The overwhelming roar of pop music threatened to crush her down into the plush, ugly black-and-white hallway carpet. Upstairs and downstairs, people were already fucking TV personalities and musicians long dead, and somewhere else in the hotel, Shunsuke was about to take his bright knife to his younger self’s skin. But Ruriko stood alone outside a room she’d paid for, Shunsuke’s borrowed switchblade in her pocket, too afraid to touch the door.

You already spent your money, said a voice in her head. It sounded like hers, but off, the way recordings of her own voice always sounded. A room here is expensive. Don’t waste it.

It’ll make you feel better, said Shunsuke’s voice. Trust me.

The only person you think about is yourself, whispered Yume. Fix that, and then we’ll talk.

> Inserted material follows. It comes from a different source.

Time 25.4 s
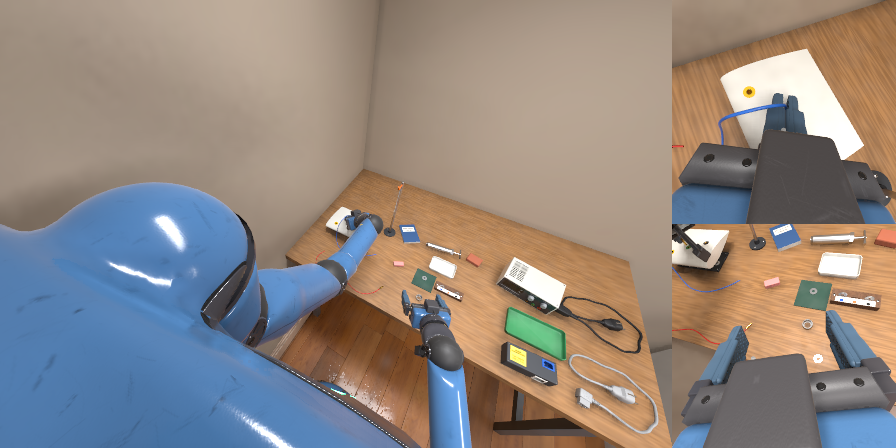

No one in their right mind came to the Aidoru Hotel, thought Ruriko, and she gripped her key card tight and reached for the lock.

The door slid open on its own, and Ruriko’s hand leaped back. A dark-haired girl peered at her from inside the room, one hand up to shield her eyes from the bright cacophony of pop music. She was the same height, the same build as Ruriko, if ten years slimmer and younger.

“Are you going to come in?” said Rina Tanaka. “Or are you going to stand in the hall all night?”

After a moment, Ruriko tucked her key card back in her jacket pocket and followed her inside. Rina’s room was all dusty violet, the color of her childhood room. The lights were dim, and Rina slid the switches up, making the room brighter. The wallpaper glinted with silver interlocked triangles, and they winked viciously at her as she passed.

“I was wondering when you’d stop by. I’ve been waiting for you.”

Ruriko studied her, hiding her nervousness behind her mask. Rina looked about seventeen and had the same angled haircut that Ruriko remembered getting in September, right before the show in Shibuya with the powder-blue uniforms. “How did you know I was coming?”